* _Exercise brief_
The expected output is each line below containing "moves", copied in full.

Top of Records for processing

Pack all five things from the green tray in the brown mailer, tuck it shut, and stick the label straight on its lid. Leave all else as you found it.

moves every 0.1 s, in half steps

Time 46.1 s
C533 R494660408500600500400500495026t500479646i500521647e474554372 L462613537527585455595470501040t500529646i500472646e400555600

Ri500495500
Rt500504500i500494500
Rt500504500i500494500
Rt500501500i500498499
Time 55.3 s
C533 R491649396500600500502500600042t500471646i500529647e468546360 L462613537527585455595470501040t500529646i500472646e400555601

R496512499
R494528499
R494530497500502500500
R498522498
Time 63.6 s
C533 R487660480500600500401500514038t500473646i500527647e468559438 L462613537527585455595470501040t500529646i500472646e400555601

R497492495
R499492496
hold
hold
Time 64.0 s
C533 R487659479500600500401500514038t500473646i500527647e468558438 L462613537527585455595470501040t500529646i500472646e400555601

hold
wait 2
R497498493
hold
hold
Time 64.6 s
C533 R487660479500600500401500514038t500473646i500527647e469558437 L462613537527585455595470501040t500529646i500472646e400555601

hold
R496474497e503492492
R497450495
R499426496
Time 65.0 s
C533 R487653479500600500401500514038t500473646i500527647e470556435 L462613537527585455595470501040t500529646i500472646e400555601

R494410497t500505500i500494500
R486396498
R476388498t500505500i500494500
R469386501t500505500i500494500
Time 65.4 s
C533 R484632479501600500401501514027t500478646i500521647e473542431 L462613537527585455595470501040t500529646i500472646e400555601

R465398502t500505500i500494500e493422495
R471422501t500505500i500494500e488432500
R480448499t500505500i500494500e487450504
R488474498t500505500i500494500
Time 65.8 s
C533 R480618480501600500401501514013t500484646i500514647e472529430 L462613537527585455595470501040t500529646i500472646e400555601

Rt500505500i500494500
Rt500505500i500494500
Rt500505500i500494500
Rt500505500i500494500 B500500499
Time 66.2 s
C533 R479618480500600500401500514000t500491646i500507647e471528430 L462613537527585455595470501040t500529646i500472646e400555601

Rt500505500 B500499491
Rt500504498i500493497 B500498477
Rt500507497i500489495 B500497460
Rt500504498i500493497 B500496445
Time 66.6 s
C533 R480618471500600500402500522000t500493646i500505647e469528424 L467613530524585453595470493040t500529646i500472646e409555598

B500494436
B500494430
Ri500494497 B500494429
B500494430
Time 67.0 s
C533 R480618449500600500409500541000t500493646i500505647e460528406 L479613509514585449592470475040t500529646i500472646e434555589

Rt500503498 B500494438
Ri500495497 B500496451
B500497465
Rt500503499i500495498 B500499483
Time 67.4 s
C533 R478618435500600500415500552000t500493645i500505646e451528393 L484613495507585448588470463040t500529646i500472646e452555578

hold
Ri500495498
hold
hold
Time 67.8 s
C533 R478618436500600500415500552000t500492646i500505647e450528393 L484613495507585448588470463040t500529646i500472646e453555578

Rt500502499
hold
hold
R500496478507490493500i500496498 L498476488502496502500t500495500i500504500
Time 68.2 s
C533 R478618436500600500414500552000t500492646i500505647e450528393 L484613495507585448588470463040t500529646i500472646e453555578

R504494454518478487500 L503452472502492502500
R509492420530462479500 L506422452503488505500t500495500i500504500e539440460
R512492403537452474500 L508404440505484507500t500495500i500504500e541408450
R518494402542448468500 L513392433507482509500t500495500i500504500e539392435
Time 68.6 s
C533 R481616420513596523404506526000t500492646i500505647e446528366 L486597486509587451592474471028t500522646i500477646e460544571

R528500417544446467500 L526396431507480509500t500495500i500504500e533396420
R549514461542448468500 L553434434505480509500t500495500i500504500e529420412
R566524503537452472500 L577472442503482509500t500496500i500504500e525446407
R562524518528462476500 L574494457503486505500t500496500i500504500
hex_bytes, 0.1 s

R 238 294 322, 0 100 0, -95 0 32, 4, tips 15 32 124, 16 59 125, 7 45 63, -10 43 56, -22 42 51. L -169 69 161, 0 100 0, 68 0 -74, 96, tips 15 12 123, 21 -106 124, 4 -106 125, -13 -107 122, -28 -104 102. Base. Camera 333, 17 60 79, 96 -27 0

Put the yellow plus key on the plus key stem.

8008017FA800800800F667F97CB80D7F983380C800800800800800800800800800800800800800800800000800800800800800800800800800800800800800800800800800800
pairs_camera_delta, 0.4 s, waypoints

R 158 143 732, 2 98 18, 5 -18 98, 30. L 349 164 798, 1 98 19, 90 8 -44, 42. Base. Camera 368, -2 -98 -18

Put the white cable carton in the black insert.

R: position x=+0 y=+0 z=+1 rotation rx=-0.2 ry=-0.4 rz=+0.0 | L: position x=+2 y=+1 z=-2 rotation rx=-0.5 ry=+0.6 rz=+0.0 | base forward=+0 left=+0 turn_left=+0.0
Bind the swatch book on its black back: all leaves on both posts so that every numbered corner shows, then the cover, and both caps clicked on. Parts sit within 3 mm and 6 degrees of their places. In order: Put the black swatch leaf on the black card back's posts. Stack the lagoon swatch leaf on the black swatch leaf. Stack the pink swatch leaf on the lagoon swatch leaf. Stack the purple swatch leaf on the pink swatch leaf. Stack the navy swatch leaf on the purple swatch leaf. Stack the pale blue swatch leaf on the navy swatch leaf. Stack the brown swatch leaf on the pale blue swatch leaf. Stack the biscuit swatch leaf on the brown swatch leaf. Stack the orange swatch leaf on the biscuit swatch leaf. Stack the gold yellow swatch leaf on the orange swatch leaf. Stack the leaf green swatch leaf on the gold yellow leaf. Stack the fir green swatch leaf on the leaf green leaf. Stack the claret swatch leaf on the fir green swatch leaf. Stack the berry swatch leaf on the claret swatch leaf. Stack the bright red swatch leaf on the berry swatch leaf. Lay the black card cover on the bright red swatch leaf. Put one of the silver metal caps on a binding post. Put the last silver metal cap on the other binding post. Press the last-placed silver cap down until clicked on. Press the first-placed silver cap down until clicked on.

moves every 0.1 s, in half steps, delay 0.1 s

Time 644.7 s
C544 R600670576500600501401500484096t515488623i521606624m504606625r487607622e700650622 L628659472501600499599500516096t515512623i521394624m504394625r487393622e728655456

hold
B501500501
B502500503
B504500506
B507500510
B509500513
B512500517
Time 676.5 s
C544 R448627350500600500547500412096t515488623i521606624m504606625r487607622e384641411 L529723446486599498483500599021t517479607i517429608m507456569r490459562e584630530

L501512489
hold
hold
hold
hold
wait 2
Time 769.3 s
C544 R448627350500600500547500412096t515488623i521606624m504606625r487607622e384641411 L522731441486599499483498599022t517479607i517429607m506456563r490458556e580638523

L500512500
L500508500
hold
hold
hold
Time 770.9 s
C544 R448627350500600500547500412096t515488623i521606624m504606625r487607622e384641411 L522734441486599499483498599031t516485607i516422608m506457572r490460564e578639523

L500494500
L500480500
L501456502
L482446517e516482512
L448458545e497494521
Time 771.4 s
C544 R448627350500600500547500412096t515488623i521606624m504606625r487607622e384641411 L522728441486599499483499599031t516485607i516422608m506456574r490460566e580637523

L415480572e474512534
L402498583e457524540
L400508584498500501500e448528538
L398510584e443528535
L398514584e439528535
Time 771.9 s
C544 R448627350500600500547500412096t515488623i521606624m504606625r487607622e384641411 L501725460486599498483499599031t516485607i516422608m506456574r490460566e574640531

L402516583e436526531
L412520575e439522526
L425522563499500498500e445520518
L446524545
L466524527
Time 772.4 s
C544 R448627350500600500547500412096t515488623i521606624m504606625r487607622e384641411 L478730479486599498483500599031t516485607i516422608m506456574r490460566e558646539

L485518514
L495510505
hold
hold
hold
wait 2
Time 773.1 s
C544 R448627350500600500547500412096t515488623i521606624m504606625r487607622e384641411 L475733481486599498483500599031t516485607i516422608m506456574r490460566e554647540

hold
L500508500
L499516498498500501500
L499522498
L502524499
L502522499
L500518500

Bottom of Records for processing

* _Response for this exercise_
moves every 0.1 s, in half steps
moves every 0.1 s, in half steps, delay 0.1 s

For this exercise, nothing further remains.